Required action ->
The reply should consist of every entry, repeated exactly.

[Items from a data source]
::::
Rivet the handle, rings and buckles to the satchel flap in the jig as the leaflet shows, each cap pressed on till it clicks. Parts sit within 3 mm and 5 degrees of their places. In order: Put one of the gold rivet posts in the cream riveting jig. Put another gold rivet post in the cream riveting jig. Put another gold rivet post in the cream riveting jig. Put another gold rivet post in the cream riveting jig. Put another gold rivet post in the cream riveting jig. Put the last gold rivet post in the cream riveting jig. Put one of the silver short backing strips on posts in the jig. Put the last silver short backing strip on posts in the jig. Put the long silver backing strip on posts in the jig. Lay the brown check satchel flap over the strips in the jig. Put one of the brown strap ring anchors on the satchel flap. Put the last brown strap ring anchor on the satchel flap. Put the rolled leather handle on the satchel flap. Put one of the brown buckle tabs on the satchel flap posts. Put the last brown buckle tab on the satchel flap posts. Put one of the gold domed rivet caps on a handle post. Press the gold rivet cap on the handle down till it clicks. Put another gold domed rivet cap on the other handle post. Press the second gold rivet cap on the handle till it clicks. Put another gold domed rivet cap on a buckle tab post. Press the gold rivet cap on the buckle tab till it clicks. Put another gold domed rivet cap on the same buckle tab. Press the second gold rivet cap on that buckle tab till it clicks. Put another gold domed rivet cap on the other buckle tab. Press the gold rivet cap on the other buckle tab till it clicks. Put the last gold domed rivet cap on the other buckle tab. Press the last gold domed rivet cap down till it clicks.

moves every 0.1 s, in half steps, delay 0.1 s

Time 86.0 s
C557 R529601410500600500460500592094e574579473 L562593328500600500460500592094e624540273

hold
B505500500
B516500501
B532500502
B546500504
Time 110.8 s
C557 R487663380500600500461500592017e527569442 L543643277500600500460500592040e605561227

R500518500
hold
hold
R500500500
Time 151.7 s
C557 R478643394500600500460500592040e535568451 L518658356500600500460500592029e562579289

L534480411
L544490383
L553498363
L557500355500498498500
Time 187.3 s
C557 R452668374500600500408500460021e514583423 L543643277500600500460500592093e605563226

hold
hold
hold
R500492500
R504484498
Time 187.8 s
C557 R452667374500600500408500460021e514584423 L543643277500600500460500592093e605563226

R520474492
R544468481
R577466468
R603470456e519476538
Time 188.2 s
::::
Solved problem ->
Rivet the handle, rings and buckles to the satchel flap in the jig as the leaflet shows, each cap pressed on till it clicks. Parts sit within 3 mm and 5 degrees of their places. In order: Put one of the gold rivet posts in the cream riveting jig. Put another gold rivet post in the cream riveting jig. Put another gold rivet post in the cream riveting jig. Put another gold rivet post in the cream riveting jig. Put another gold rivet post in the cream riveting jig. Put the last gold rivet post in the cream riveting jig. Put one of the silver short backing strips on posts in the jig. Put the last silver short backing strip on posts in the jig. Put the long silver backing strip on posts in the jig. Lay the brown check satchel flap over the strips in the jig. Put one of the brown strap ring anchors on the satchel flap. Put the last brown strap ring anchor on the satchel flap. Put the rolled leather handle on the satchel flap. Put one of the brown buckle tabs on the satchel flap posts. Put the last brown buckle tab on the satchel flap posts. Put one of the gold domed rivet caps on a handle post. Press the gold rivet cap on the handle down till it clicks. Put another gold domed rivet cap on the other handle post. Press the second gold rivet cap on the handle till it clicks. Put another gold domed rivet cap on a buckle tab post. Press the gold rivet cap on the buckle tab till it clicks. Put another gold domed rivet cap on the same buckle tab. Press the second gold rivet cap on that buckle tab till it clicks. Put another gold domed rivet cap on the other buckle tab. Press the gold rivet cap on the other buckle tab till it clicks. Put the last gold domed rivet cap on the other buckle tab. Press the last gold domed rivet cap down till it clicks.

moves every 0.1 s, in half steps, delay 0.1 s

Time 86.0 s
C557 R529601410500600500460500592094e574579473 L562593328500600500460500592094e624540273

hold
B505500500
B516500501
B532500502
B546500504
Time 110.8 s
C557 R487663380500600500461500592017e527569442 L543643277500600500460500592040e605561227

R500518500
hold
hold
R500500500
Time 151.7 s
C557 R478643394500600500460500592040e535568451 L518658356500600500460500592029e562579289

L534480411
L544490383
L553498363
L557500355500498498500
Time 187.3 s
C557 R452668374500600500408500460021e514583423 L543643277500600500460500592093e605563226

hold
hold
hold
R500492500
R504484498
Time 187.8 s
C557 R452667374500600500408500460021e514584423 L543643277500600500460500592093e605563226

R520474492
R544468481
R577466468
R603470456e519476538
Time 188.2 s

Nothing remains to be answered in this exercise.